Last month, the COP26 President and Conservative cabinet minister Alok Sharma set out his four priorities for this year’s United Nations Climate Summit.
Writing in the Guardian, Sharma spoke of the need to ‘take action today’, finishing with a rallying call to turn ‘ambition into action’, because this is ‘our last chance – and we must take it.’
Sharma is right. According to the 2018 IPCC report on climate change, humanity has twelve years to take action – this is our last decade to avert catastrophe, and since global CO2 emissions continue to rise, action must begin at COP26.
As co-hosts, Britain could break up the decades of missed targets and get us back on track with net-zero emissions, limiting the global rise in temperature to 1.5°C and curbing the worst effects of climate crisis.
But that’s about all Sharma got right. If the government’s track record on the climate are anything to go by, there is a very dangerous possibility that this summit will be more of the same – half-hearted targets, broken promises, undemocratic decision-making, and unjust outcomes.

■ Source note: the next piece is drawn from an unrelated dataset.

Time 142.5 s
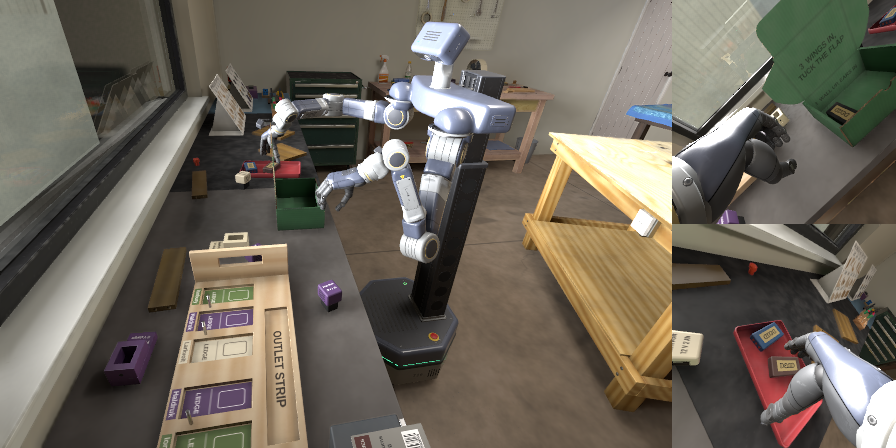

It’s down to climate activists and the labour movement to ensure this isn’t the case. Historically, COP conferences have provided a focal point for climate movements. COP26 must build on and go beyond this.
We live in a different world than that which existed during the last talks. Re-energised by the youth strikes for climate, Extinction Rebellion, and the campaign for a socialist Green New Deal, our climate movement is much stronger.
We’re also in the midst of another global crisis—the Covid-19 pandemic—which has demonstrated the painful realities of government inaction to billions of people.
In this time of crisis, we can and must use COP26 as an opportunity to push for a transformative, accountable, democratic and just response to the climate emergency.
As much as this summit is about setting decarbonisation targets and deciding how to finance the transition, COP26 is also our opportunity to present a vision of a fair and just society after the pandemic.
As well as rapidly phasing out fossil fuels and massively investing in renewable energies to actually ‘build back better’, we must break with the system that has wreaked havoc on people and the planet and build anew.
In the same way, COP26 will also be the first major opportunity for world leaders—and the fossil fuel companies who support them—to advocate a return to the old normal. Without strong opposition, we will see that ‘build back better’ will only ever mean carrying on as before, and we must absolutely refuse this reversion as a real solution.
We must also use this summit as an opportunity to call out government inaction and hypocrisy on a global stage, ensuring that all decisions made and targets set are accountable to the people.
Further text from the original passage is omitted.